When you’ve finally arrived (and ANY music, listening to podcasts or beeps from your phone will not help you get there as quickly) you need to know that this is where interesting connections between ideas are made. This is where the real MONEY-MAKING CONCEPTS HAPPEN.
Different things that your subconscious may have picked up at different times of the day or days ago or even weeks ago may spontaneously bubble up and combine to make a very wonderful idea. This is where inventions happen. This is where powerful plots to movies break out, where two pieces of disparate data reproduce a new concept. Sometimes these concepts are quite useful. They may help resolve in earlier conflict period you have been dealing with.

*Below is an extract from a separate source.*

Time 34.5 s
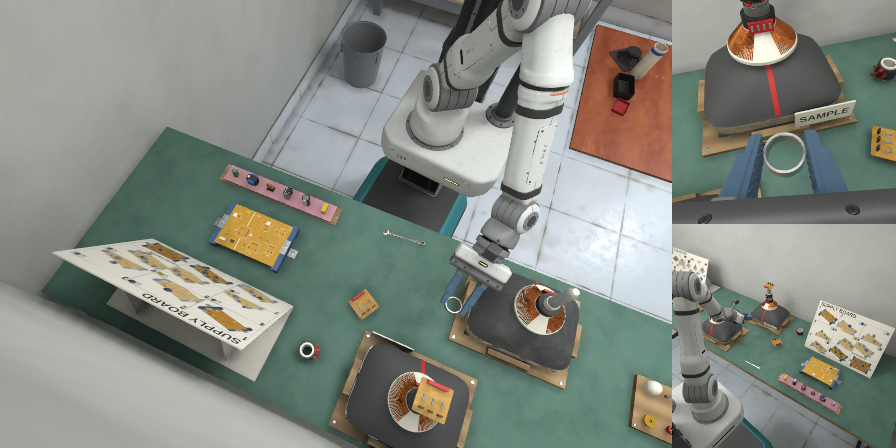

New approaches, new inventions, new paintings, new business plans, new plots to novels or plays or gardening landscapes develop in this state. They make themselves tangible to your conscious state brain.
This is exactly why periods of boredom, monotony, and stillness end up giving you such a wildly incredible edge. But it makes total sense! You can’t understand brightness without the dark, and you can’t see the bright ideas without the simultaneous background of monotony…your own feelings and experiences of deep boredom. Yes, going through repetitive motions will get you there.
It is a literal fact that your brain will start to conjure up its’ own unique creations if you let yourself step into boredom and monotony on a regular basis. You need this kind of “contrast state” to push your brain to rearranging and re-managing itself as it works with less stimulation.
I can attest to these many times over the course of my life. The times where I really allowed boredom to prevail, the more likely my brain could reconfigure itself, bring up storage boxes from the basement, so to speak. More storage boxes to look through? More stuff for it to work with!